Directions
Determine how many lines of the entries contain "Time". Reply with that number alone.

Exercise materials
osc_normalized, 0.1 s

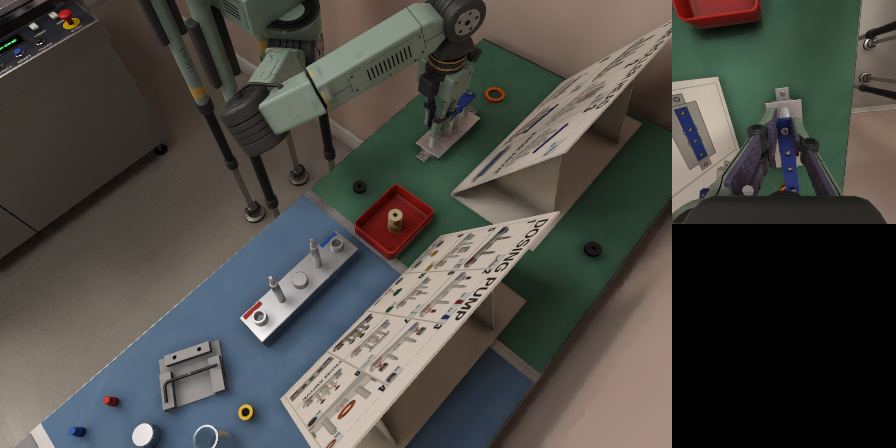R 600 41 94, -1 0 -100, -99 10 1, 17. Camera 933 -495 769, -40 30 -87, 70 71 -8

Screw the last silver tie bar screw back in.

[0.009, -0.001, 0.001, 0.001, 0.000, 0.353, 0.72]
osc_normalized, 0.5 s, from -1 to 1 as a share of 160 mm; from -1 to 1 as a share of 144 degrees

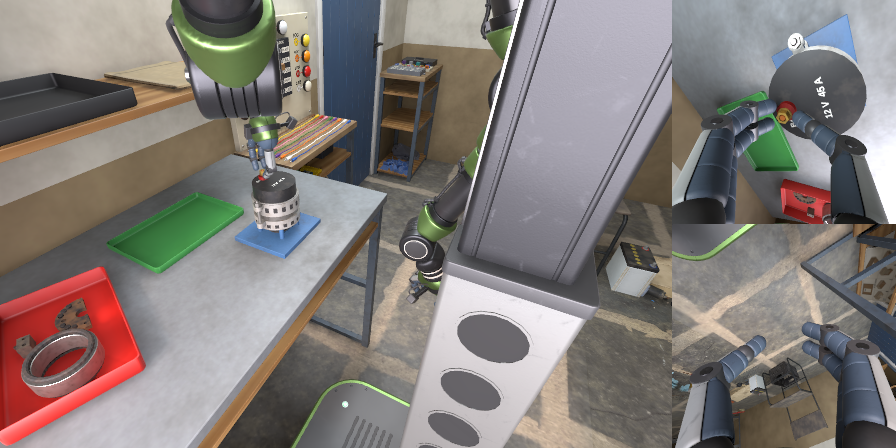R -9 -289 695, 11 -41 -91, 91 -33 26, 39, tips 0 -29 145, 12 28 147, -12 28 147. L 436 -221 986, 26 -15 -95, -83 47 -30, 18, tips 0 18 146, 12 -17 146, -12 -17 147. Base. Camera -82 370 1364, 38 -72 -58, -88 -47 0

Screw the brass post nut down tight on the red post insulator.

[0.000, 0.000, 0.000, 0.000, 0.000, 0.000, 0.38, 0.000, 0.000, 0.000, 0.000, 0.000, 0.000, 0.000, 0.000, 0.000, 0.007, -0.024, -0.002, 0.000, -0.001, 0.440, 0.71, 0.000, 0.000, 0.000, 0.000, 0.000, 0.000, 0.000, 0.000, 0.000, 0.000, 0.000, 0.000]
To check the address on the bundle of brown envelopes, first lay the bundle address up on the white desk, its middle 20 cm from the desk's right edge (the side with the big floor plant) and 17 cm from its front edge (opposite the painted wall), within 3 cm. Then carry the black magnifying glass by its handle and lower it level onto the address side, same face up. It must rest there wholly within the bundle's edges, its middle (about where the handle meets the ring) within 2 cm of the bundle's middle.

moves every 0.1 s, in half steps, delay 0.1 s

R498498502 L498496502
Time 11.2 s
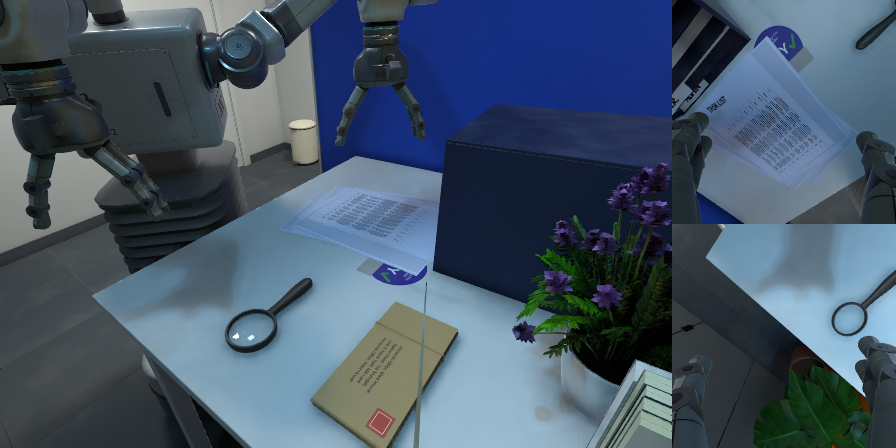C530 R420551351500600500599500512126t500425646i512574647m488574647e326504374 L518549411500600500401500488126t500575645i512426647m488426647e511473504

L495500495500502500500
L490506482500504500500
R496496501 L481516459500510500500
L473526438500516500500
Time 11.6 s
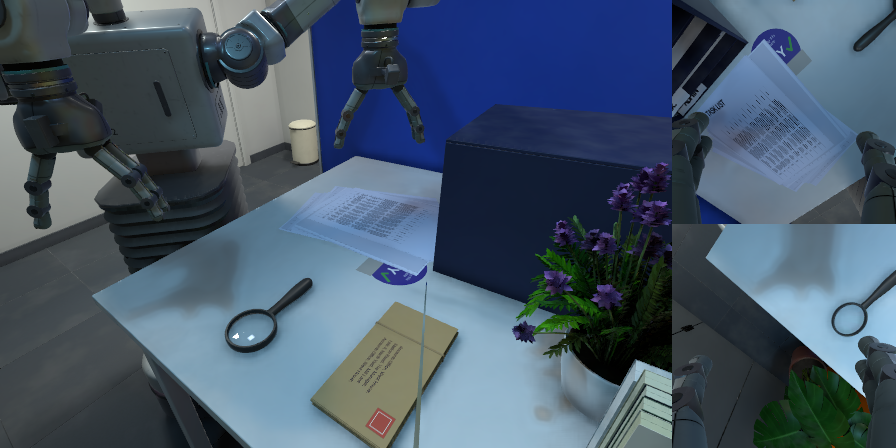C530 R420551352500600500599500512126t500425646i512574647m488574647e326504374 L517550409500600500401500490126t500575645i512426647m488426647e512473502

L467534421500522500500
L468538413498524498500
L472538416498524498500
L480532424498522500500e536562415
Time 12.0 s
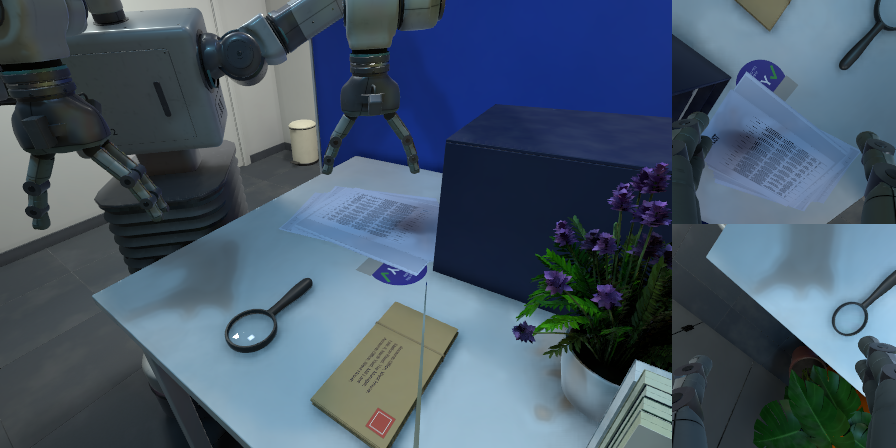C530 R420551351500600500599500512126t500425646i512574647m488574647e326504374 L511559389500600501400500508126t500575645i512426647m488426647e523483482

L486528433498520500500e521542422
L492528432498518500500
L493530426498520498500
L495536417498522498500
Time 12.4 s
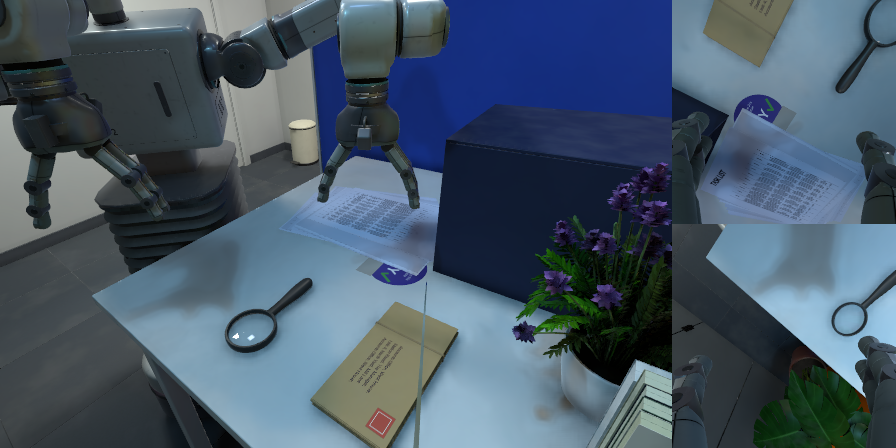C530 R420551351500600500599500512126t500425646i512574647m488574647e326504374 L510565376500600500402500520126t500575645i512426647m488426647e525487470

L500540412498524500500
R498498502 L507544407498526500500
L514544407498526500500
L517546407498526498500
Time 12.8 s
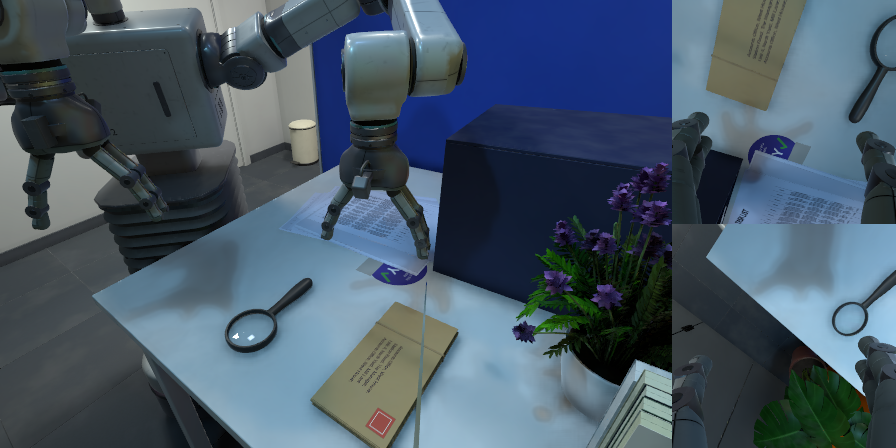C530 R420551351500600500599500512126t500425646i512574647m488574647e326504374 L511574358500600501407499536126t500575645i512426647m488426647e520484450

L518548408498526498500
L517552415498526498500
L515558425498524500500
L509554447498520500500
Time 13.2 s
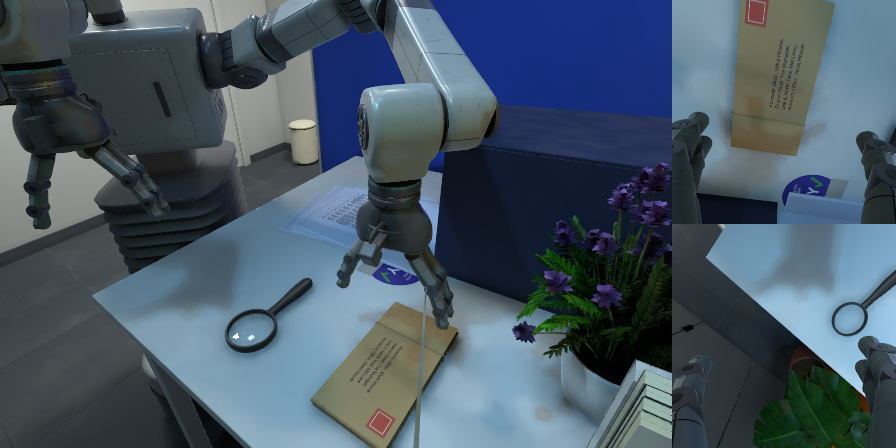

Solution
6